The North Shore Leader
- Type: Weekly newspaper
- Owner: Lally Communications
- Publisher: Grant M. Lally
- Language: English
- Headquarters: Locust Valley, New York, United States
- Website: TheLeaderOnline.com

= The North Shore Leader =

Newspaper on Long Island, New York

The North Shore Leader is a weekly newspaper that serves the North Shore area of Long Island, New York. As of 2022, The Leader has a reach of around 20,000 people.

The newspaper was founded in 1955 by John W. Knott Jr. It was acquired by the Lally family in the late 1990s.

== Congressman George Santos ==
Questions about American politician George Santos's finances first emerged in September 2022 in The North Shore Leader,; no other news outlet reported on the story before the election. In the October 20, 2022, edition of the newspaper listing political endorsements, it stated: "This newspaper would like to endorse a Republican for US Congress in NY3 (Oyster Bay, N Hempstead, NE Queens). But the GOP nominee – George Santos – is so bizarre, unprincipled and sketchy that we cannot." The paper's publisher, Grant Lally, had run as a Republican for the same seat in previous years, and its coverage was inspired by tips from those active in local business and party politics.

On December 19, 2022, The New York Times published an exposé related to the issues around Santos, leading to a follow-up piece in The Leader titled, "The Leader Told You So: US Rep-Elect George Santos is a Fraud – and Wanted Criminal."

In December 2022, the paper was named as a recipient of an Americana Award from Semafor for "The Cassandra prize for best unheeded warning" regarding its reporting on Santos.

On January 5, 2023, publisher Lally gave an interview to WNYC public radio describing more details about Santos: "He took one local political leader on a 5 or 6 hour odyssey, across the North Shore of Long Island pointing out lavish homes and claiming he owned them... It was lie on lie on lie on lie."

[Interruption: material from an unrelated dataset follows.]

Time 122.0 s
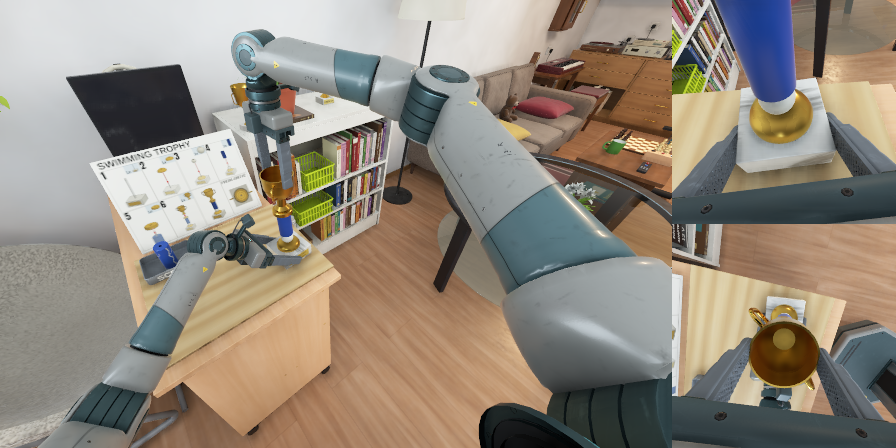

In a January 2023 television interview with PBS NewsHour, he spoke of the reaction of other publishers of small newspapers: ". . . they're very cheered by this development that we were able to break this story. And it is now a national story, unfortunately, but it is a national story. And we broke it. And it has reenergized a lot of the local newsrooms here in New York, but, also, I think, global — around the U.S."